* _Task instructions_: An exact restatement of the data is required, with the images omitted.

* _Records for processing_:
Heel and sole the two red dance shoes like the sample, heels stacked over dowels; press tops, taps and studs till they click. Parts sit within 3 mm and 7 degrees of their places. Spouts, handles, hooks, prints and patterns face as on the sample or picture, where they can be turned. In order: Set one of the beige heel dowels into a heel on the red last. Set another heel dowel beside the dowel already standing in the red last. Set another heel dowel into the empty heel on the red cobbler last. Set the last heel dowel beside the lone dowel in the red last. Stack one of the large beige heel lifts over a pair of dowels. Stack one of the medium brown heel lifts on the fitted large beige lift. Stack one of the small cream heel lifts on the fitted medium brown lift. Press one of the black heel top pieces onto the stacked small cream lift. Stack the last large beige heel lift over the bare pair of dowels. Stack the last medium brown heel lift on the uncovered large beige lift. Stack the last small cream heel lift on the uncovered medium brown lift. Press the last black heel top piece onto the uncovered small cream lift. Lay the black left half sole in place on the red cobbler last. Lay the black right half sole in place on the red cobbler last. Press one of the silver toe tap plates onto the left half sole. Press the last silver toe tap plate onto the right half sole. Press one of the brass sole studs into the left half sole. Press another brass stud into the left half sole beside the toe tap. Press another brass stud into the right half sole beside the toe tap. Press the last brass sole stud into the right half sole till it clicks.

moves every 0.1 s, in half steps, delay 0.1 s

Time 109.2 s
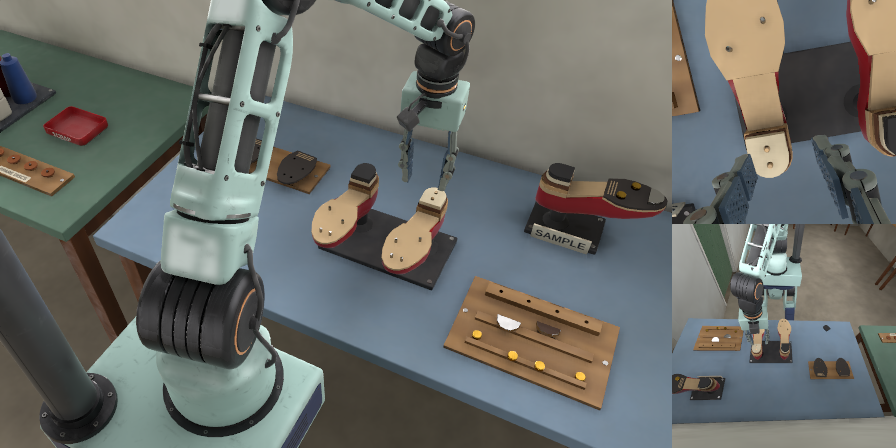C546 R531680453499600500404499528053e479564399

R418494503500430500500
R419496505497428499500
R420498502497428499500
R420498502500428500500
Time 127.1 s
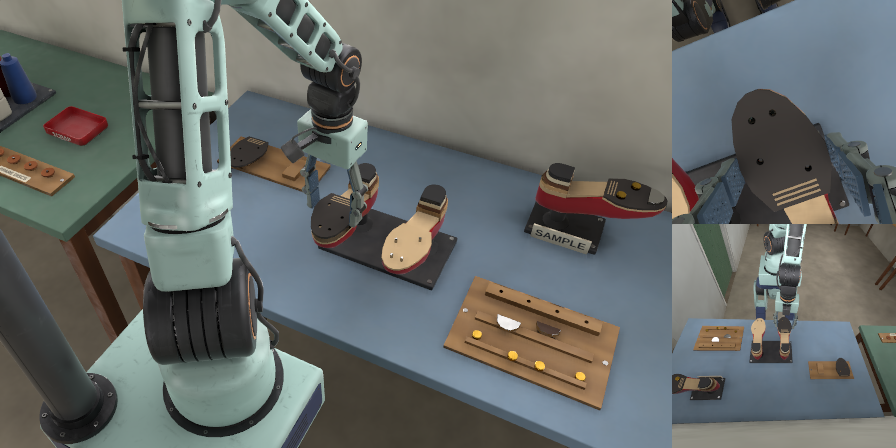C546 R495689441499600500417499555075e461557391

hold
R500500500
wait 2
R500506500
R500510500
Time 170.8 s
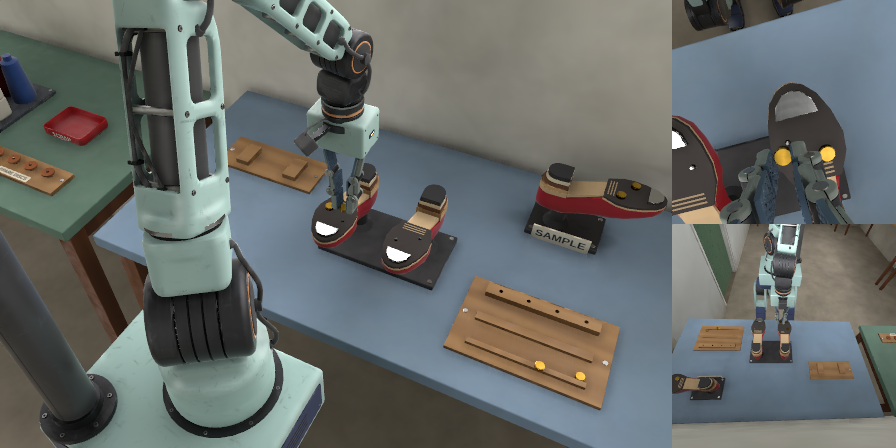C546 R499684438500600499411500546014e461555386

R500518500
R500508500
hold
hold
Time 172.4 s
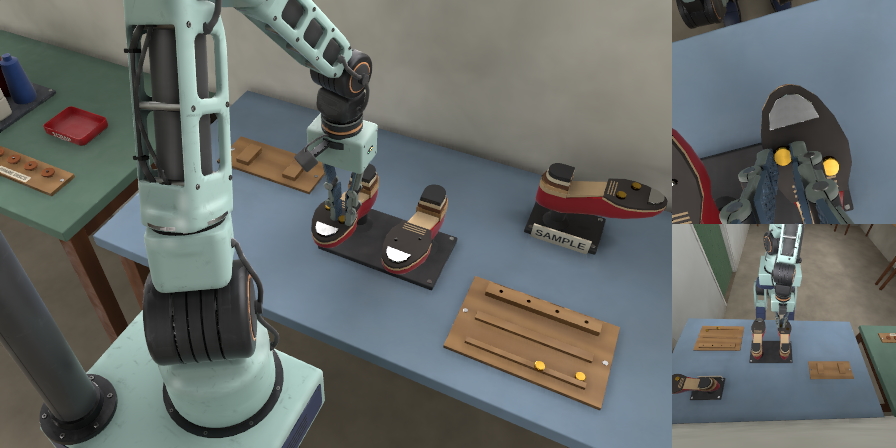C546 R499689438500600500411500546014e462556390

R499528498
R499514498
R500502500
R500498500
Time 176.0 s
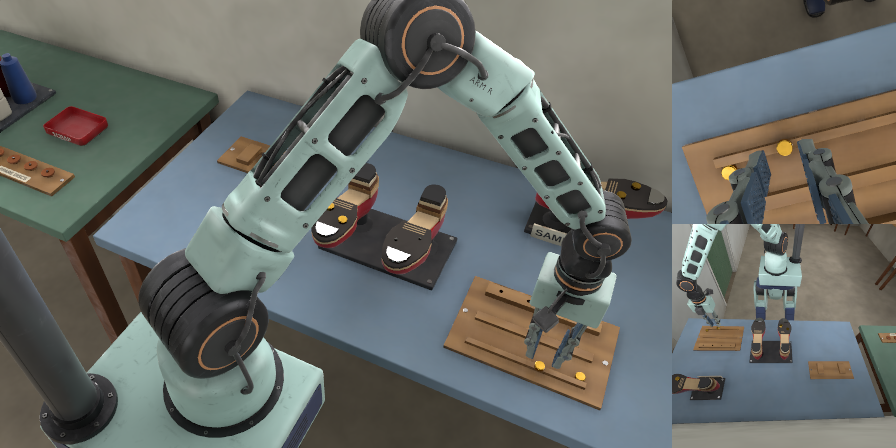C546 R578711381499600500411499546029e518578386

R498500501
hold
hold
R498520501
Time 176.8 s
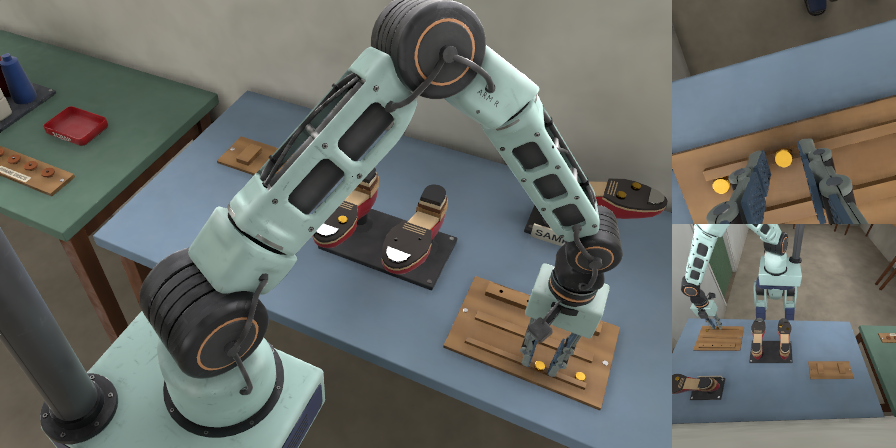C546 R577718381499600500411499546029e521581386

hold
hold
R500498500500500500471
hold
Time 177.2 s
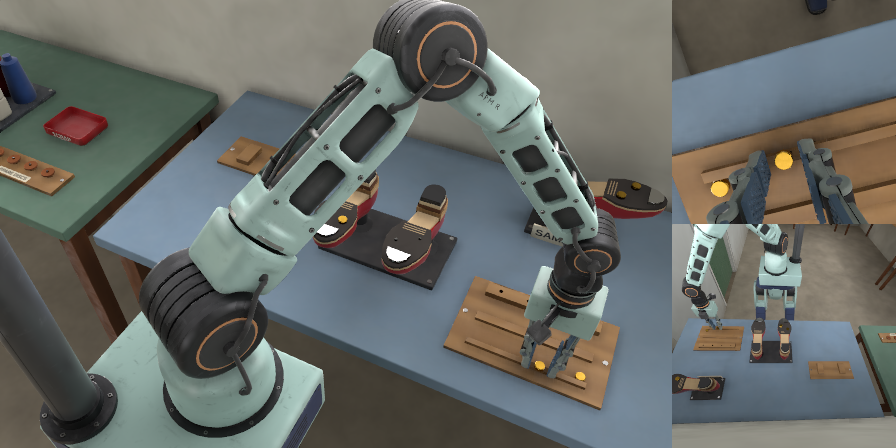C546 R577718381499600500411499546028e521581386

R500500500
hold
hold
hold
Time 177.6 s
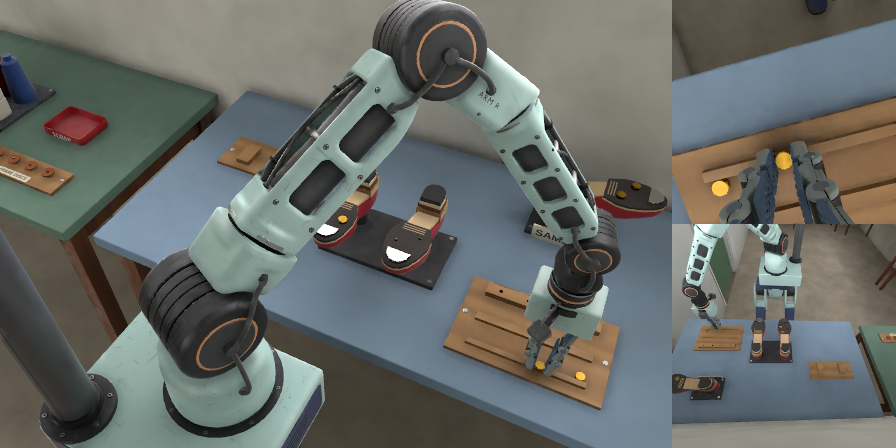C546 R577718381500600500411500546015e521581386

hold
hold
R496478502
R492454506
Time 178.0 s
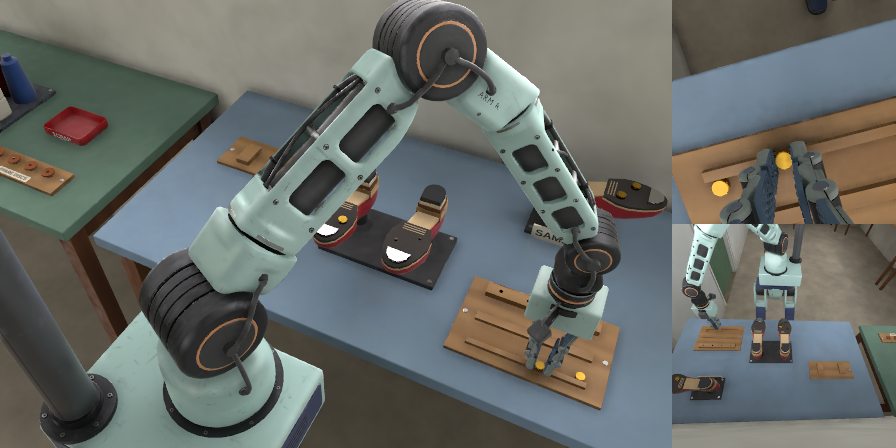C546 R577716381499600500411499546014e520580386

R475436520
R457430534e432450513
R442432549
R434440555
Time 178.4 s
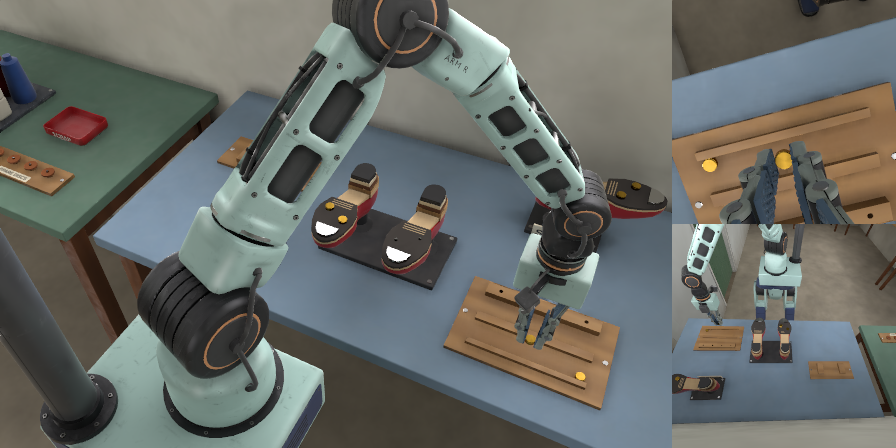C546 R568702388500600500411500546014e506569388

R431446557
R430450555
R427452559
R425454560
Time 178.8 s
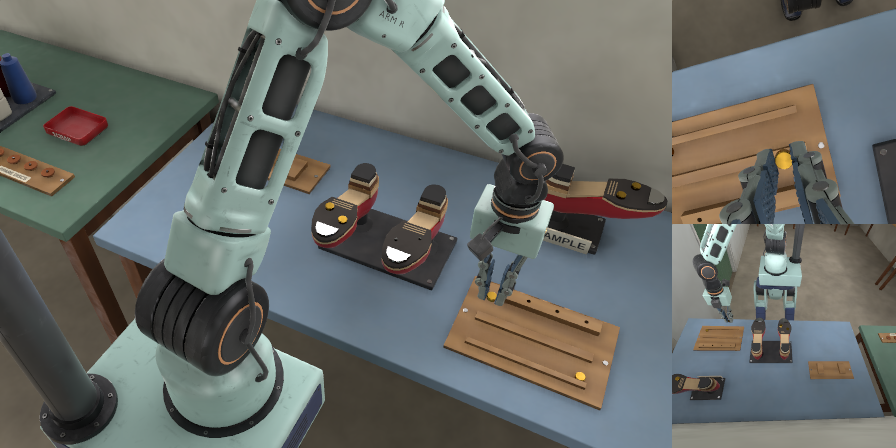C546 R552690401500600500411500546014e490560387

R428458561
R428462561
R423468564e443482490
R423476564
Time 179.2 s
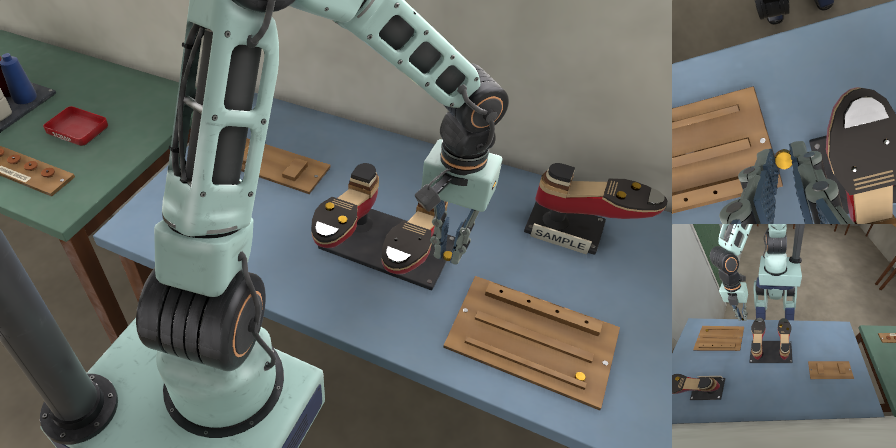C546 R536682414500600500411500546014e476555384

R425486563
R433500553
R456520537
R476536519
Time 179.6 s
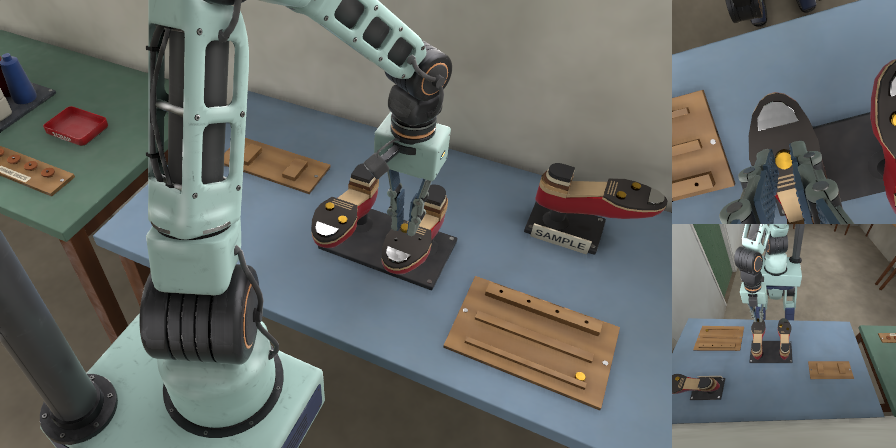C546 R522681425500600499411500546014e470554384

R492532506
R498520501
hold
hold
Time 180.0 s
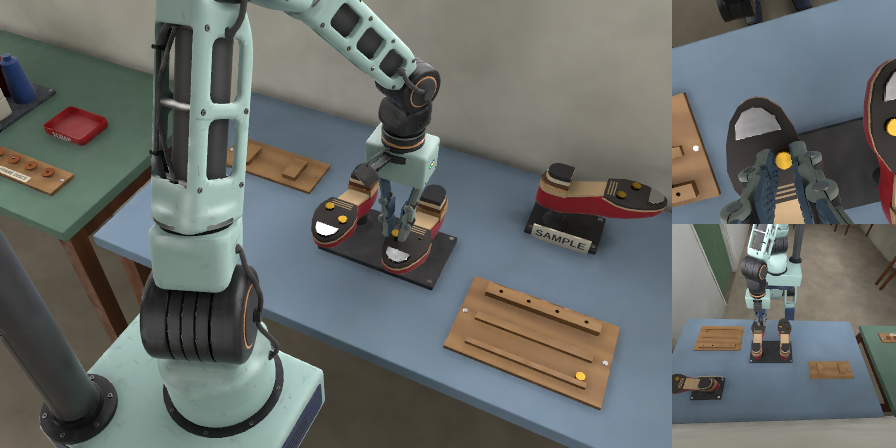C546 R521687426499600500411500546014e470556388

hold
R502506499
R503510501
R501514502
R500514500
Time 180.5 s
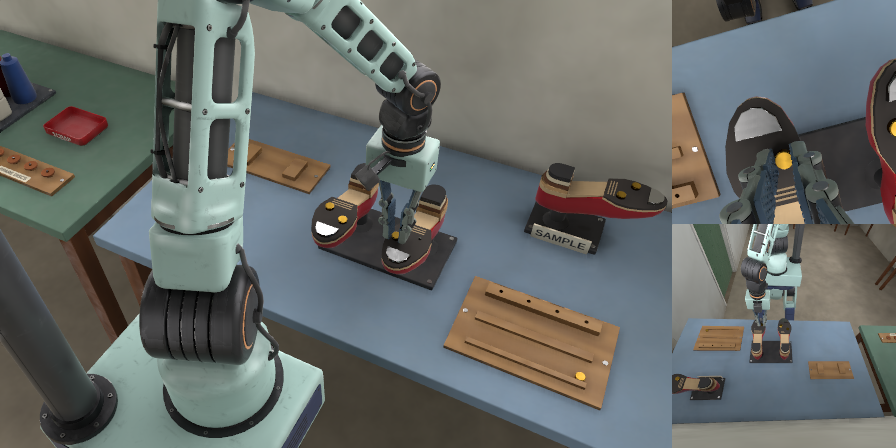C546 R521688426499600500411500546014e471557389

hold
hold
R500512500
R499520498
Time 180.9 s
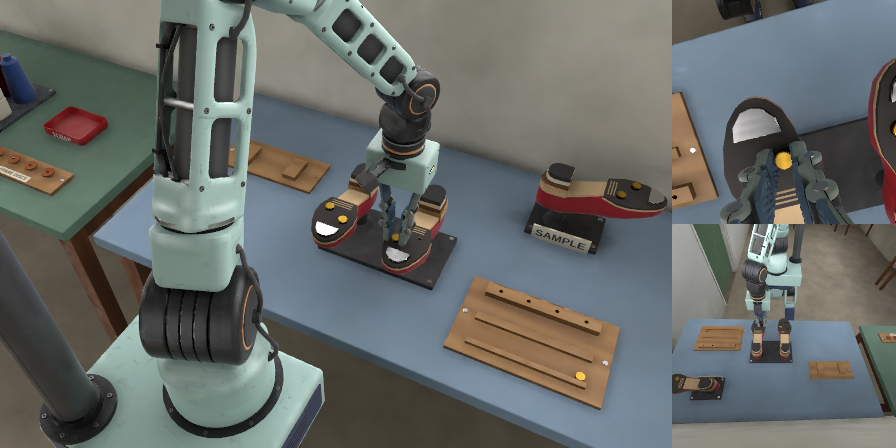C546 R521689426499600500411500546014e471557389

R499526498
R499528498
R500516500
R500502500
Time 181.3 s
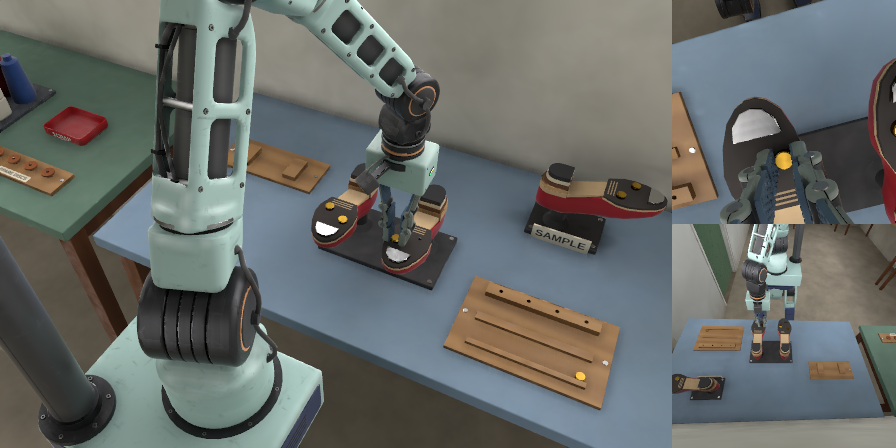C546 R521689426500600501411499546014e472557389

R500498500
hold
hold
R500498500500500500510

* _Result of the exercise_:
Heel and sole the two red dance shoes like the sample, heels stacked over dowels; press tops, taps and studs till they click. Parts sit within 3 mm and 7 degrees of their places. Spouts, handles, hooks, prints and patterns face as on the sample or picture, where they can be turned. In order: Set one of the beige heel dowels into a heel on the red last. Set another heel dowel beside the dowel already standing in the red last. Set another heel dowel into the empty heel on the red cobbler last. Set the last heel dowel beside the lone dowel in the red last. Stack one of the large beige heel lifts over a pair of dowels. Stack one of the medium brown heel lifts on the fitted large beige lift. Stack one of the small cream heel lifts on the fitted medium brown lift. Press one of the black heel top pieces onto the stacked small cream lift. Stack the last large beige heel lift over the bare pair of dowels. Stack the last medium brown heel lift on the uncovered large beige lift. Stack the last small cream heel lift on the uncovered medium brown lift. Press the last black heel top piece onto the uncovered small cream lift. Lay the black left half sole in place on the red cobbler last. Lay the black right half sole in place on the red cobbler last. Press one of the silver toe tap plates onto the left half sole. Press the last silver toe tap plate onto the right half sole. Press one of the brass sole studs into the left half sole. Press another brass stud into the left half sole beside the toe tap. Press another brass stud into the right half sole beside the toe tap. Press the last brass sole stud into the right half sole till it clicks.

moves every 0.1 s, in half steps, delay 0.1 s

Time 109.2 s
C546 R531680453499600500404499528053e479564399

R418494503500430500500
R419496505497428499500
R420498502497428499500
R420498502500428500500
Time 127.1 s
C546 R495689441499600500417499555075e461557391

hold
R500500500
wait 2
R500506500
R500510500
Time 170.8 s
C546 R499684438500600499411500546014e461555386

R500518500
R500508500
hold
hold
Time 172.4 s
C546 R499689438500600500411500546014e462556390

R499528498
R499514498
R500502500
R500498500
Time 176.0 s
C546 R578711381499600500411499546029e518578386

R498500501
hold
hold
R498520501
Time 176.8 s
C546 R577718381499600500411499546029e521581386

hold
hold
R500498500500500500471
hold
Time 177.2 s
C546 R577718381499600500411499546028e521581386

R500500500
hold
hold
hold
Time 177.6 s
C546 R577718381500600500411500546015e521581386

hold
hold
R496478502
R492454506
Time 178.0 s
C546 R577716381499600500411499546014e520580386

R475436520
R457430534e432450513
R442432549
R434440555
Time 178.4 s
C546 R568702388500600500411500546014e506569388

R431446557
R430450555
R427452559
R425454560
Time 178.8 s
C546 R552690401500600500411500546014e490560387

R428458561
R428462561
R423468564e443482490
R423476564
Time 179.2 s
C546 R536682414500600500411500546014e476555384

R425486563
R433500553
R456520537
R476536519
Time 179.6 s
C546 R522681425500600499411500546014e470554384

R492532506
R498520501
hold
hold
Time 180.0 s
C546 R521687426499600500411500546014e470556388

hold
R502506499
R503510501
R501514502
R500514500
Time 180.5 s
C546 R521688426499600500411500546014e471557389

hold
hold
R500512500
R499520498
Time 180.9 s
C546 R521689426499600500411500546014e471557389

R499526498
R499528498
R500516500
R500502500
Time 181.3 s
C546 R521689426500600501411499546014e472557389

R500498500
hold
hold
R500498500500500500510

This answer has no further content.